I was first exposed to fractals in elementary school. The tech teacher at the time was familiar with open-source software, installing programs like TuxType and TuxPaint on the school's computers. This collection also included XaoS, a fun, easy-to-use program that lets you spend hours zooming around many different fractals.
Fractal generation and exploration makes for a great programming challenge, requiring smooth graphical performance and fast, precise calculations. I first got a taste of the code through a simple Mandelbrot viewer that I contributed to on GitHub. Following this, I was inspired to give the challenge my own go.
This also gave me a chance to study OpenCL, which allows for fast parallel computing on GPUs. The speed difference between this and CPU-bound calculations is undeniable, and can be tested by changing a compile-time flag.
double
is a very precise type, but its limits can be found after zooming for a while. The image will begin to stretch and distort, before falling apart into a mess of colored bars:
XaoS does not suffer like this, and can actually zoom in much further. In an effort to match these capabilities, I began implementing a fixed-point alternative to double
.
The largest type I could send to the GPU through OpenCL is a uint64_t
; however, this is the same bit-size as double
, so a pair of uint64_t
s are needed to achieve superior precision. This lead me to fixed-point arithmetic and a library called r128, which uses two uint64_t
s to provide Q64.64 fixed-point numbers.
However, double
already uses 52 bits for its mantissa; a jump to 64 bits is not that significant. By modifying r128, I was able to give more bits to the fractional part of the number. Since the Mandelbrot set is also contained to just a small region around the origin (0, 0), the fixed-point format could be changed to Q4.124 to provide twice as many fractional bits while still rendering the entire fractal.
Below is the Mandelbrot set generated with double
(left) and Q4.124 fixed-point (right). There are some major differences in the larger outlines of the fractal, but the fixed-point version shows additional details further inside.
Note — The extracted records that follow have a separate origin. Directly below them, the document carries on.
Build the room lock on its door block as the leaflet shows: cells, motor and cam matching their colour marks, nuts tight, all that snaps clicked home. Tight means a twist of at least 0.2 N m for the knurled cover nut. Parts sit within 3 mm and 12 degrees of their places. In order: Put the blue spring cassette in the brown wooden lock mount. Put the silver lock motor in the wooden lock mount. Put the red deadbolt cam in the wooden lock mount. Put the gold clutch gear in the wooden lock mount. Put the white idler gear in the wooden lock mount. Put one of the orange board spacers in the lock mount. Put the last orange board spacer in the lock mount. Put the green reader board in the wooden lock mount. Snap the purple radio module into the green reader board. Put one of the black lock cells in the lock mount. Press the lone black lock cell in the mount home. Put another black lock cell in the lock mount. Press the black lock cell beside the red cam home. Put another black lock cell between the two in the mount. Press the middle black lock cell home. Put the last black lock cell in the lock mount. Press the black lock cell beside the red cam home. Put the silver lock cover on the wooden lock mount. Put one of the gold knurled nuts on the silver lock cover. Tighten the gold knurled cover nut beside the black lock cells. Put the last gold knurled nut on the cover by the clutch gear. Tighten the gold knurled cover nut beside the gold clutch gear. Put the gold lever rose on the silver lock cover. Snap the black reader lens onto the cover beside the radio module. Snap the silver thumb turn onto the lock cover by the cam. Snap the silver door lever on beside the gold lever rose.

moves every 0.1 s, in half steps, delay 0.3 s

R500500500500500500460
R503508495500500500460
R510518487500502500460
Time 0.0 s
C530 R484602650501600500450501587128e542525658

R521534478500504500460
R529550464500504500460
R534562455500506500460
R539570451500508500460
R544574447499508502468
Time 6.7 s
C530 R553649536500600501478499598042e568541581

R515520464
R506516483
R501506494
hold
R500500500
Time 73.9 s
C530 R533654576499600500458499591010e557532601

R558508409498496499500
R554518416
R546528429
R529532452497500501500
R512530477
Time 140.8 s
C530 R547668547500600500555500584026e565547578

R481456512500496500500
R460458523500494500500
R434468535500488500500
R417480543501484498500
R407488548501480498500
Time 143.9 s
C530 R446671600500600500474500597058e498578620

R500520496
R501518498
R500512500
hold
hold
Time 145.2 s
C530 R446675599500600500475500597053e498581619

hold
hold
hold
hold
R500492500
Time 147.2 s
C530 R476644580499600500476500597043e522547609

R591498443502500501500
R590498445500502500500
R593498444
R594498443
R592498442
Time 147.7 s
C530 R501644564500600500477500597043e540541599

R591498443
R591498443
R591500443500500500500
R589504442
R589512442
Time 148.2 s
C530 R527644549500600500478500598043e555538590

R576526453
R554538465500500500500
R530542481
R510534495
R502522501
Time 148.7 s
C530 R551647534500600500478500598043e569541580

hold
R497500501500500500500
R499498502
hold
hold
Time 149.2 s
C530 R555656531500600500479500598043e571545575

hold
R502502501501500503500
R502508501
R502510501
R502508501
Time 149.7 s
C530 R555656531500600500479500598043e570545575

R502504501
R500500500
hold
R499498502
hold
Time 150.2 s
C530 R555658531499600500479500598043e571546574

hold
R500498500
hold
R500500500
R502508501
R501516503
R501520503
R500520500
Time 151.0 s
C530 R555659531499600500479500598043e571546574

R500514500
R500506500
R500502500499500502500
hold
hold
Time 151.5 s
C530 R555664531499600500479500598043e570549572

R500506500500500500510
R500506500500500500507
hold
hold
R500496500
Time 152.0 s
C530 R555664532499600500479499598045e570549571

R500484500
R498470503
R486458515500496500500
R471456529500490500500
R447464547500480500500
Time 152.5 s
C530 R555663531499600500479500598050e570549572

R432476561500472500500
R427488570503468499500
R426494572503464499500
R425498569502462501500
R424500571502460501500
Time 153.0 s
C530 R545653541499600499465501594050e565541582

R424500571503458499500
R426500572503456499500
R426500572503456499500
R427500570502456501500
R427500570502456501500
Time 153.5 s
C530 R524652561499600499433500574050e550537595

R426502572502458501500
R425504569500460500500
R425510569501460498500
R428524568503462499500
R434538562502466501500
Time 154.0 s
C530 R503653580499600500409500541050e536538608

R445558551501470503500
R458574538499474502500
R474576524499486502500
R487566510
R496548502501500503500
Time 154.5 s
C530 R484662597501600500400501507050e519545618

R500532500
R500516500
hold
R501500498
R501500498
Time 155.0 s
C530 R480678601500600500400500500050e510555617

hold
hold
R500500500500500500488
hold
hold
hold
Returning to the point where the floating-point implementation fell apart, the fixed-point version is able to zoom much closer to the center of the image. It even reaches a change from pink to blue that is barely visible in the original shot:
The fixed-point implementation puts up a decent fight against XaoS. Unlike the original double
implementation that stretches and collapses into horizontal bars, the fixed-point version sees a pixelated distortion instead:
Pushing in further, the fixed-point image becomes very poor.
We actually find ourselves near the limits of XaoS though: zooming to the center of this design results in a similar distortion.
There are two secrets to the performance of XaoS, one of precision and another of speed. For precision, XaoS uses the 80-bit extended-precision format built into x86 processors. I chose to avoid this since it is not OpenCL compatible.
For my program, using OpenCL was a necessity for smooth framerates. double
calculations could be done at 60+ FPS all the way to its limits; fixed-point calculations started around 50 FPS and slowly decreased with zooming. Keeping to the CPU resulted in a performance drop of at least 50%.
XaoS overcame its CPU-bound limitation by realizing a unique algorithm that predicts future pixels based on previous calculations. Reimplementing this strategy would be a whole new challenge on its own.
happy-fractal has compile-time switches for OpenCl and the fixed-point implementation. A third switch will do a "benchmark" that times a specific zoom sequence. This is how the four combinations run on my computer (Ryzen 1700X, 750 Ti):
floating-point, OpenCL: 4.95962s
floating-point, CPU: 10.30790s
fixed-point, OpenCL: 10.12300s
fixed-point, CPU: 34.11120s